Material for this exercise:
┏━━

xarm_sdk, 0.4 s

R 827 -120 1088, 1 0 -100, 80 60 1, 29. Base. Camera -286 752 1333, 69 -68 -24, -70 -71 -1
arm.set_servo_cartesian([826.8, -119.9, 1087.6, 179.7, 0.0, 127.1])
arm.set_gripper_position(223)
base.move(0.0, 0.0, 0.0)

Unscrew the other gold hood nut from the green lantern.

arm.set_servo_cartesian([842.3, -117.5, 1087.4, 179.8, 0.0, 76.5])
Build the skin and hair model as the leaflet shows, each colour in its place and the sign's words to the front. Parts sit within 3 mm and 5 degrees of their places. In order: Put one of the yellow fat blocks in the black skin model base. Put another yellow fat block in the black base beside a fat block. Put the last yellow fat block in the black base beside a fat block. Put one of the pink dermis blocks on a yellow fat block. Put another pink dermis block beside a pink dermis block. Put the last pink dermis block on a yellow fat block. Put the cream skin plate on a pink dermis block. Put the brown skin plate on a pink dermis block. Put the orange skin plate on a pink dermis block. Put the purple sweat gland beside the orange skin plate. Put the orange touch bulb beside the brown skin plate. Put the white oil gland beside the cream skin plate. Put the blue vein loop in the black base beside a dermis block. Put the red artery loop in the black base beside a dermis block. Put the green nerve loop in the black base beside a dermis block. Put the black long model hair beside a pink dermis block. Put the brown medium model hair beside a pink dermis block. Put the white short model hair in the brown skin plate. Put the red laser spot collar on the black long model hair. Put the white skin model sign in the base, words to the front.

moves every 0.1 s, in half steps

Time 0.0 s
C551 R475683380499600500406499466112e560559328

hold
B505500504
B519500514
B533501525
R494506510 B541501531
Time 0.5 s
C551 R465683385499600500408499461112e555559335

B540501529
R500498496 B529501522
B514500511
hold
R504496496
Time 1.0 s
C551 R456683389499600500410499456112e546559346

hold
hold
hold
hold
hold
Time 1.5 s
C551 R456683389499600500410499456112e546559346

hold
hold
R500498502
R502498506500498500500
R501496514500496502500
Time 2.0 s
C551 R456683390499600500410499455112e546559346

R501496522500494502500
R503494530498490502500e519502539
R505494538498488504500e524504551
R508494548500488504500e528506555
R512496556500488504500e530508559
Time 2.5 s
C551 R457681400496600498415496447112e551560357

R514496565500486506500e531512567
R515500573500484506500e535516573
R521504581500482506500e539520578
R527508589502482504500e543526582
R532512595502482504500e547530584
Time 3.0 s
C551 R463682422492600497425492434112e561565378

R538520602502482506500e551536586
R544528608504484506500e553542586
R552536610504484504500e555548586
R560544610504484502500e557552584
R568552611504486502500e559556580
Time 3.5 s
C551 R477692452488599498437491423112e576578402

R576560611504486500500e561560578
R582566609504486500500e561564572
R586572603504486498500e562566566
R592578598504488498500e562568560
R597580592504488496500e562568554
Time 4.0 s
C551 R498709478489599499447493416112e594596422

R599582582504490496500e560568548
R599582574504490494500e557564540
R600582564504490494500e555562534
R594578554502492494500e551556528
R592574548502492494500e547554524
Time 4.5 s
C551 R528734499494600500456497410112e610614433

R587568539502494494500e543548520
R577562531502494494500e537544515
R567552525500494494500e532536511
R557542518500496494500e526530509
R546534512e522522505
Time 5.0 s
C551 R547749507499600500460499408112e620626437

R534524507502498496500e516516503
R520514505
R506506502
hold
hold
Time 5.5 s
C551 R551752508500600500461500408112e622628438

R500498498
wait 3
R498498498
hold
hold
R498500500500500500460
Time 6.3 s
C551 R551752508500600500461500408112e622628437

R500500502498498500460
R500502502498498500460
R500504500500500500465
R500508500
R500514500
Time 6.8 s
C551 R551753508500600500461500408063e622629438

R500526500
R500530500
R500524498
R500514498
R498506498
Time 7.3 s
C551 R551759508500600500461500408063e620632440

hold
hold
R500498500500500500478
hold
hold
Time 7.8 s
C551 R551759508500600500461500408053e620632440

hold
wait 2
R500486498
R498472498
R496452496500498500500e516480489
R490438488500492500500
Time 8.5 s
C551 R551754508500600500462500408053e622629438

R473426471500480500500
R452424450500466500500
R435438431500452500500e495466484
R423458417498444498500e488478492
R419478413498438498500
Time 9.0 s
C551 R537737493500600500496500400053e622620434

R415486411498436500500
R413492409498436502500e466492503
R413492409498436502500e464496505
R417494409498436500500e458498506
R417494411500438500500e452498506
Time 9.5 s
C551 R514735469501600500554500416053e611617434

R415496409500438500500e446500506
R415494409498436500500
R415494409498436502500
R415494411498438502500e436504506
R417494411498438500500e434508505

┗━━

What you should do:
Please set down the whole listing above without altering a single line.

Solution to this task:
xarm_sdk, 0.4 s

R 827 -120 1088, 1 0 -100, 80 60 1, 29. Base. Camera -286 752 1333, 69 -68 -24, -70 -71 -1
arm.set_servo_cartesian([826.8, -119.9, 1087.6, 179.7, 0.0, 127.1])
arm.set_gripper_position(223)
base.move(0.0, 0.0, 0.0)

Unscrew the other gold hood nut from the green lantern.

arm.set_servo_cartesian([842.3, -117.5, 1087.4, 179.8, 0.0, 76.5])
Build the skin and hair model as the leaflet shows, each colour in its place and the sign's words to the front. Parts sit within 3 mm and 5 degrees of their places. In order: Put one of the yellow fat blocks in the black skin model base. Put another yellow fat block in the black base beside a fat block. Put the last yellow fat block in the black base beside a fat block. Put one of the pink dermis blocks on a yellow fat block. Put another pink dermis block beside a pink dermis block. Put the last pink dermis block on a yellow fat block. Put the cream skin plate on a pink dermis block. Put the brown skin plate on a pink dermis block. Put the orange skin plate on a pink dermis block. Put the purple sweat gland beside the orange skin plate. Put the orange touch bulb beside the brown skin plate. Put the white oil gland beside the cream skin plate. Put the blue vein loop in the black base beside a dermis block. Put the red artery loop in the black base beside a dermis block. Put the green nerve loop in the black base beside a dermis block. Put the black long model hair beside a pink dermis block. Put the brown medium model hair beside a pink dermis block. Put the white short model hair in the brown skin plate. Put the red laser spot collar on the black long model hair. Put the white skin model sign in the base, words to the front.

moves every 0.1 s, in half steps

Time 0.0 s
C551 R475683380499600500406499466112e560559328

hold
B505500504
B519500514
B533501525
R494506510 B541501531
Time 0.5 s
C551 R465683385499600500408499461112e555559335

B540501529
R500498496 B529501522
B514500511
hold
R504496496
Time 1.0 s
C551 R456683389499600500410499456112e546559346

hold
hold
hold
hold
hold
Time 1.5 s
C551 R456683389499600500410499456112e546559346

hold
hold
R500498502
R502498506500498500500
R501496514500496502500
Time 2.0 s
C551 R456683390499600500410499455112e546559346

R501496522500494502500
R503494530498490502500e519502539
R505494538498488504500e524504551
R508494548500488504500e528506555
R512496556500488504500e530508559
Time 2.5 s
C551 R457681400496600498415496447112e551560357

R514496565500486506500e531512567
R515500573500484506500e535516573
R521504581500482506500e539520578
R527508589502482504500e543526582
R532512595502482504500e547530584
Time 3.0 s
C551 R463682422492600497425492434112e561565378

R538520602502482506500e551536586
R544528608504484506500e553542586
R552536610504484504500e555548586
R560544610504484502500e557552584
R568552611504486502500e559556580
Time 3.5 s
C551 R477692452488599498437491423112e576578402

R576560611504486500500e561560578
R582566609504486500500e561564572
R586572603504486498500e562566566
R592578598504488498500e562568560
R597580592504488496500e562568554
Time 4.0 s
C551 R498709478489599499447493416112e594596422

R599582582504490496500e560568548
R599582574504490494500e557564540
R600582564504490494500e555562534
R594578554502492494500e551556528
R592574548502492494500e547554524
Time 4.5 s
C551 R528734499494600500456497410112e610614433

R587568539502494494500e543548520
R577562531502494494500e537544515
R567552525500494494500e532536511
R557542518500496494500e526530509
R546534512e522522505
Time 5.0 s
C551 R547749507499600500460499408112e620626437

R534524507502498496500e516516503
R520514505
R506506502
hold
hold
Time 5.5 s
C551 R551752508500600500461500408112e622628438

R500498498
wait 3
R498498498
hold
hold
R498500500500500500460
Time 6.3 s
C551 R551752508500600500461500408112e622628437

R500500502498498500460
R500502502498498500460
R500504500500500500465
R500508500
R500514500
Time 6.8 s
C551 R551753508500600500461500408063e622629438

R500526500
R500530500
R500524498
R500514498
R498506498
Time 7.3 s
C551 R551759508500600500461500408063e620632440

hold
hold
R500498500500500500478
hold
hold
Time 7.8 s
C551 R551759508500600500461500408053e620632440

hold
wait 2
R500486498
R498472498
R496452496500498500500e516480489
R490438488500492500500
Time 8.5 s
C551 R551754508500600500462500408053e622629438

R473426471500480500500
R452424450500466500500
R435438431500452500500e495466484
R423458417498444498500e488478492
R419478413498438498500
Time 9.0 s
C551 R537737493500600500496500400053e622620434

R415486411498436500500
R413492409498436502500e466492503
R413492409498436502500e464496505
R417494409498436500500e458498506
R417494411500438500500e452498506
Time 9.5 s
C551 R514735469501600500554500416053e611617434

R415496409500438500500e446500506
R415494409498436500500
R415494409498436502500
R415494411498438502500e436504506
R417494411498438500500e434508505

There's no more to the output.